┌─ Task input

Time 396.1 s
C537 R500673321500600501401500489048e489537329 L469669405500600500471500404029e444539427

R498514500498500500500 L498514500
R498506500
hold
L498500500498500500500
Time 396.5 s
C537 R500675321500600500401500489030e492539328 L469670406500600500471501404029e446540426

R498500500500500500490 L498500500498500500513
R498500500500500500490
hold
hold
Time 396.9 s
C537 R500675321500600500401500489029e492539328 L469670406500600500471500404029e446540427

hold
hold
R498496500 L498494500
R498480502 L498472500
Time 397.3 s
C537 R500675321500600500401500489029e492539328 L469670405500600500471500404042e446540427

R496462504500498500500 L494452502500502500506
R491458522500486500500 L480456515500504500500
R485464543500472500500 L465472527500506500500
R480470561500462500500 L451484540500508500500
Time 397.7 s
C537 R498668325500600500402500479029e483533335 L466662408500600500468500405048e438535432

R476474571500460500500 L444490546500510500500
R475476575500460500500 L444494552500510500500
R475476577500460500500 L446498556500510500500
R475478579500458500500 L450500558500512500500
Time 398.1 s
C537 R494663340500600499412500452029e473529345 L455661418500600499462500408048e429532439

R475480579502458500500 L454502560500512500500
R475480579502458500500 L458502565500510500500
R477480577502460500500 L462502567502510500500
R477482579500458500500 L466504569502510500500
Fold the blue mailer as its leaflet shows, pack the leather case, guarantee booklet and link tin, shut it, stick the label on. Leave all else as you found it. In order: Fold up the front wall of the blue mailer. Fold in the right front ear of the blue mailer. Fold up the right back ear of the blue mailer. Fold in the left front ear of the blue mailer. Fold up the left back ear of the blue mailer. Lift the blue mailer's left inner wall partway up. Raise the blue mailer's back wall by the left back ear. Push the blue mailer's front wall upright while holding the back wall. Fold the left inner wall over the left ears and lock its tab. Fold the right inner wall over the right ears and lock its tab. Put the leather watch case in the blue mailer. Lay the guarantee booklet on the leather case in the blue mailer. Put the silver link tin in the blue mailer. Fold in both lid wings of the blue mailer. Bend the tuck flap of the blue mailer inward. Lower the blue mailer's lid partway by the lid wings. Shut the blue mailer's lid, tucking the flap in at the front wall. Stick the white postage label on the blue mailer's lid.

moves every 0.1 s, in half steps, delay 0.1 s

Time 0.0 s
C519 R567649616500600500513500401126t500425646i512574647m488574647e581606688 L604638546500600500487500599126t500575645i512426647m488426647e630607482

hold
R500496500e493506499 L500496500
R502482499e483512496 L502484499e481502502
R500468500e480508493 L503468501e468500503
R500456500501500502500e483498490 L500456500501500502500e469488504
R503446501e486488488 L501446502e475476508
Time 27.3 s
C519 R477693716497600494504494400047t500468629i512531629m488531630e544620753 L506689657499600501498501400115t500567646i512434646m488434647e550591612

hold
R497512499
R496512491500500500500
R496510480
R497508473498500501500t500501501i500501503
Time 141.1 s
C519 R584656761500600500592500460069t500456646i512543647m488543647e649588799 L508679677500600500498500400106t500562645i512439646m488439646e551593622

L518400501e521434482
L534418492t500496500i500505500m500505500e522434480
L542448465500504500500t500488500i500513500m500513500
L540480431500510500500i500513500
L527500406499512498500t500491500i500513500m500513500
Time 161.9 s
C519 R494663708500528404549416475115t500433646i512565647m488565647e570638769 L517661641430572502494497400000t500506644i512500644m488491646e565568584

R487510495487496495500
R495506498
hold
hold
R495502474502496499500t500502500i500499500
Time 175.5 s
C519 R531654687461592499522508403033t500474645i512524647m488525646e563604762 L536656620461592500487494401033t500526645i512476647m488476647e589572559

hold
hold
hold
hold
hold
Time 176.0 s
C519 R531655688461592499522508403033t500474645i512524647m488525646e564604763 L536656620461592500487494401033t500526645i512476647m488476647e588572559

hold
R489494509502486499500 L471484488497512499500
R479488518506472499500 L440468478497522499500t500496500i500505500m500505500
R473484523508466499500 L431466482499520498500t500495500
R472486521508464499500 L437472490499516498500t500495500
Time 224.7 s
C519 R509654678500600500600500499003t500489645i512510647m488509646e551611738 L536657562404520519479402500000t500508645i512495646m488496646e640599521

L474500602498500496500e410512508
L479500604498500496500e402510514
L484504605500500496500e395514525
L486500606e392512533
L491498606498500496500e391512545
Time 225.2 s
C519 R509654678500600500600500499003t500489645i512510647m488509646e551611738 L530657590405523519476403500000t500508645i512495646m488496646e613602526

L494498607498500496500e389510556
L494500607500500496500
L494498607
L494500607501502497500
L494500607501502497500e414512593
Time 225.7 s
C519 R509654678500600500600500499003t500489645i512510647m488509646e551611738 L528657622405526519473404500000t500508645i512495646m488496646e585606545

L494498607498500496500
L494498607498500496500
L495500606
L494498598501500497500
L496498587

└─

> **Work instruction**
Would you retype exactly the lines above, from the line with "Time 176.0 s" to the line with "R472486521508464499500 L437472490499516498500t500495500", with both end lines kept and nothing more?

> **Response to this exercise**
Time 176.0 s
C519 R531655688461592499522508403033t500474645i512524647m488525646e564604763 L536656620461592500487494401033t500526645i512476647m488476647e588572559

hold
R489494509502486499500 L471484488497512499500
R479488518506472499500 L440468478497522499500t500496500i500505500m500505500
R473484523508466499500 L431466482499520498500t500495500
R472486521508464499500 L437472490499516498500t500495500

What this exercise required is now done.